Pourquoi deux L ? Laurent Kloetzer fait des mystères, et assure seul la promotion du livre. « Laure », sa femme, aurait coécrit CLEER. Dont acte, on ne dira pas qu’il s’agit pas du cinquième livre de l’auteur, jusque là habitué au domaine fantasy. Et même si ce petit dernier est sous-titré « une fantaisie corporate », on se gardera bien de le catégoriser, tant il fait figure d’ovni. Qu’est-ce que Cleer ? Une marque, ou une sur-marque, un méta-label apposé à un ensemble de produits capitalistiquement corrects. C’est aussi, selon ses dires, l’employeur de Kloetzer, psychologue du travail de formation.

Le roman nous plonge donc dans un capitalisme triomphant, dont il fait à la fois la description, l’éloge et la satire. La société éponyme ne produit rien, mais elle communique, contrôle l’information, et derrière son slogan bateau (« Be yourself »), apparaît comme une transnationale idéale, impliquée sur tous les marchés. Sa raison d’être : entretenir l’image d’un monde des affaires propre, transparent, et respectueux de l’humain. Son but : résoudre les conflits, huiler la machine, libérer les flux. Sa méthode : faire appel à la Cohésion Interne, dont Charlotte Audiberti et Vinh Tran sont les nouvelles recrues. Ces super-cadres ont été initiés aux dernières méthodes de communication, qui confinent aux pouvoirs psi (compréhension non-vocale, manipulation…), afin de protéger l’image du Groupe du disfonctionnement de ses filiales (vague de suicides, effondrement de la production, menace écologique…). « CLEER » ne doit être qu’un parfait halo de lumière blanche, une idée corrélée à la maitrise et la sérénité, à l’image de la tour transparente qui lui sert de siège, et dont le sommet se confond avec le vide céleste.
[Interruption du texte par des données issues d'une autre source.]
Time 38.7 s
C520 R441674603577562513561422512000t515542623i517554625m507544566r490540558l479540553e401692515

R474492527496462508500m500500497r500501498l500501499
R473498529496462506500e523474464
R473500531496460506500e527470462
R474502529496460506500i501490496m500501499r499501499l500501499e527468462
Dans une mystique du capitalisme qui rappelle parfois Baudrillard, CLEER joue sur l’ambiguïté, la fascination que peuvent procurer les méga-empires transnationaux, au rayonnement virtuellement infini. Un système économique fait de dialogue, de compassion, de suréminence de l’humain, un capitalisme propre procédant par empathie… C’est un peu, si l’on veut, « Bill Gates chez les Bisounours ». Le ton est sec, ciselé, entre polar et rapport de stage, avec un soupçon de langage publicitaire – ce langage de la promotion des valeurs individuelles déguisées en slogans humanistes. Sidération et malaise garantis.